I highly recommend listening to the patchwork done by Burgos and Date. Especially the circular logic used by Dates and Burgos to support the argument for the Trinity using love. This is an argument emerging from a response to 20th Century theologians like Karl Barth and Karl Rahner who have a significantly different view of the Trinity. Essentially, Date asked me about the object of God's love. I answered creation, you, me, etc. I never said God must have creation in order to love I was simply answering his question. Date then suggests that proves his point and that God being love also necessitates Him being three persons. This simply replaces the contingency upon creation with the contingency upon needing more than one person in order for God to be a complete and perfect self. Just so happens this contingency only relies upon three. One must ask, why not a fourth?

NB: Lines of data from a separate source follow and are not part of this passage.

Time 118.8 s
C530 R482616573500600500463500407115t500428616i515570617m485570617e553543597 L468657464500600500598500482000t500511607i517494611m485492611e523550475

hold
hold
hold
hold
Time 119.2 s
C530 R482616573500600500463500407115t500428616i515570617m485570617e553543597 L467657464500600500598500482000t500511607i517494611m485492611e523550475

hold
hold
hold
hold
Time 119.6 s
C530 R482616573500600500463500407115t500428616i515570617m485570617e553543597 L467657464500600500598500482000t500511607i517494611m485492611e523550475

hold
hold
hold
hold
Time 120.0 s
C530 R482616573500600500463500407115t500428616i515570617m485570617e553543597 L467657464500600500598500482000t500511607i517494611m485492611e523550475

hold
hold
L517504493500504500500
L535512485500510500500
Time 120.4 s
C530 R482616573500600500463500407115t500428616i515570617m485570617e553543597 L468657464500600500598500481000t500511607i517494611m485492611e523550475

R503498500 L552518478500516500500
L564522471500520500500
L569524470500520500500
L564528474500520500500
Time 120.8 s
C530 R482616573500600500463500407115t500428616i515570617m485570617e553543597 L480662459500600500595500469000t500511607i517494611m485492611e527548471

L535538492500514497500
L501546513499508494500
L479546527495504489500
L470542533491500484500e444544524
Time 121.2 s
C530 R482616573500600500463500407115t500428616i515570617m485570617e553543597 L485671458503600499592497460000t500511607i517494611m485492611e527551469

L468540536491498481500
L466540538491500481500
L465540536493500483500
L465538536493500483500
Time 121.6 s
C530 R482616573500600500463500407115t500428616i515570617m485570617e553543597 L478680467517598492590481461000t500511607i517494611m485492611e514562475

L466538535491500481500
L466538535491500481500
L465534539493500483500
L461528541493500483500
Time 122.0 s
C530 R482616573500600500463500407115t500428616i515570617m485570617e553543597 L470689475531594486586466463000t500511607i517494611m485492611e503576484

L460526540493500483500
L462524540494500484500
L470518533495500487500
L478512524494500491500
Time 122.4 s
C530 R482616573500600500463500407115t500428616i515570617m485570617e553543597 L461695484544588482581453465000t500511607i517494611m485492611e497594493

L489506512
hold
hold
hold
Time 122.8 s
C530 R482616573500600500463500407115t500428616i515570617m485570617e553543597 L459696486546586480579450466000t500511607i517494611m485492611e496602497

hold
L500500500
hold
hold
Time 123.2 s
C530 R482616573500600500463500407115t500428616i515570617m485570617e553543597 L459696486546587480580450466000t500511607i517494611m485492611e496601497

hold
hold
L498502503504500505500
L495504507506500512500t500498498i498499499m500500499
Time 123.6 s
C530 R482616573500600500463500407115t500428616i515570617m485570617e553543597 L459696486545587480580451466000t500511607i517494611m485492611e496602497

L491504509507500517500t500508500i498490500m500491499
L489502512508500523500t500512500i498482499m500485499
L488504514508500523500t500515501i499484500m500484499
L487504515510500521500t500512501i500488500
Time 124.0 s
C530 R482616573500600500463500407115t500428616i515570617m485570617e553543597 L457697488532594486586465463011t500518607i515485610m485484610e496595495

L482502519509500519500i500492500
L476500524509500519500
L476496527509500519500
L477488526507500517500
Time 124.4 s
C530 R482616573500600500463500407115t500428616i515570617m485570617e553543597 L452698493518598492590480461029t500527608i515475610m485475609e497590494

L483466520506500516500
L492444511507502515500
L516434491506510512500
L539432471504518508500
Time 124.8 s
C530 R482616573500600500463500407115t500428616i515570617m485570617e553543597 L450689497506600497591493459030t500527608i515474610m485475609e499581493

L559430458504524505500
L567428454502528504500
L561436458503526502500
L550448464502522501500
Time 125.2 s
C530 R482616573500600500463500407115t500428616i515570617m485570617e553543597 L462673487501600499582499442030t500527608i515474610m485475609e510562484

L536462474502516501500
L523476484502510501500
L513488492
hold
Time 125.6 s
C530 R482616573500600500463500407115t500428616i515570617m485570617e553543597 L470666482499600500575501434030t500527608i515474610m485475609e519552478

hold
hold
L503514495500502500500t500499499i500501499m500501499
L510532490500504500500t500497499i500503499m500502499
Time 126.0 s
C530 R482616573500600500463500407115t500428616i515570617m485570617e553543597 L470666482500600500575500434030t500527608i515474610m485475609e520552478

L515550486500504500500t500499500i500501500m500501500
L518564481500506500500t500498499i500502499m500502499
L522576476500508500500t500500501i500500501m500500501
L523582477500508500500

It was apparent that Burgos presented more verses than time would allow to answer but he also voiced an objection to my use of scholars. In the words of another listener to this debate, "It speaks volumes." This is only par for the course since during the actual debate Burgos called the Louw-Nida lexicon "fringe scholarship". This makes Burgos' entire case suspect given such abject ignorance.
Burgos suggests his appeal was to the scriptures but instead interpreted his verses with post biblical theology and concepts. He had no answer to Isa. 46:9. An appeal to the uni-personal nature of God is valid in this regard. Trinitarians merely saying it isn't so does not amount to it not being so. He made a complete mess of his view of One Yahweh but each are Yahweh’s. As typical Trinitarians end up articulating more than one Yahweh. Consider the proposition that Glen Burt, a Church of Christ, debater said he would affirm:
The scripture teaches that the Godhead (one God) is three divine beings. (Click here for more info)
I have moderated a couple debates with Church of Christ debaters (Bruce Reeves, Glen Burt). I even attended the one with Tom Wacaster and Bobby Sparks a few years ago. It seems Reformed apologists make some of the same mistakes but the Church of Christ are even bolder and more clear about their claims. Such Trinitarians are advocating for a divisibility in the eternal nature of God. Let this be anathema.
4 comments:
Thanks, James, for your follow-up to the debate. One correction: the name of my podcast is not "TheoApologetics," with an "a;" it is "Theopologetics." Thanks in advance for correcting the mistake.
James, I see you've changed it from "Theoapologetics" to "TheoApologetics," but you've missed my point; perhaps that's my fault and I haven't communicated clearly enough. My point was that the title of my podcast does not contain an "a" at all.
Chris, sorry about the typo. It should be good now.
Yup, it is. No worries. I'll let the couple of mischaracterizations about me and what I said go.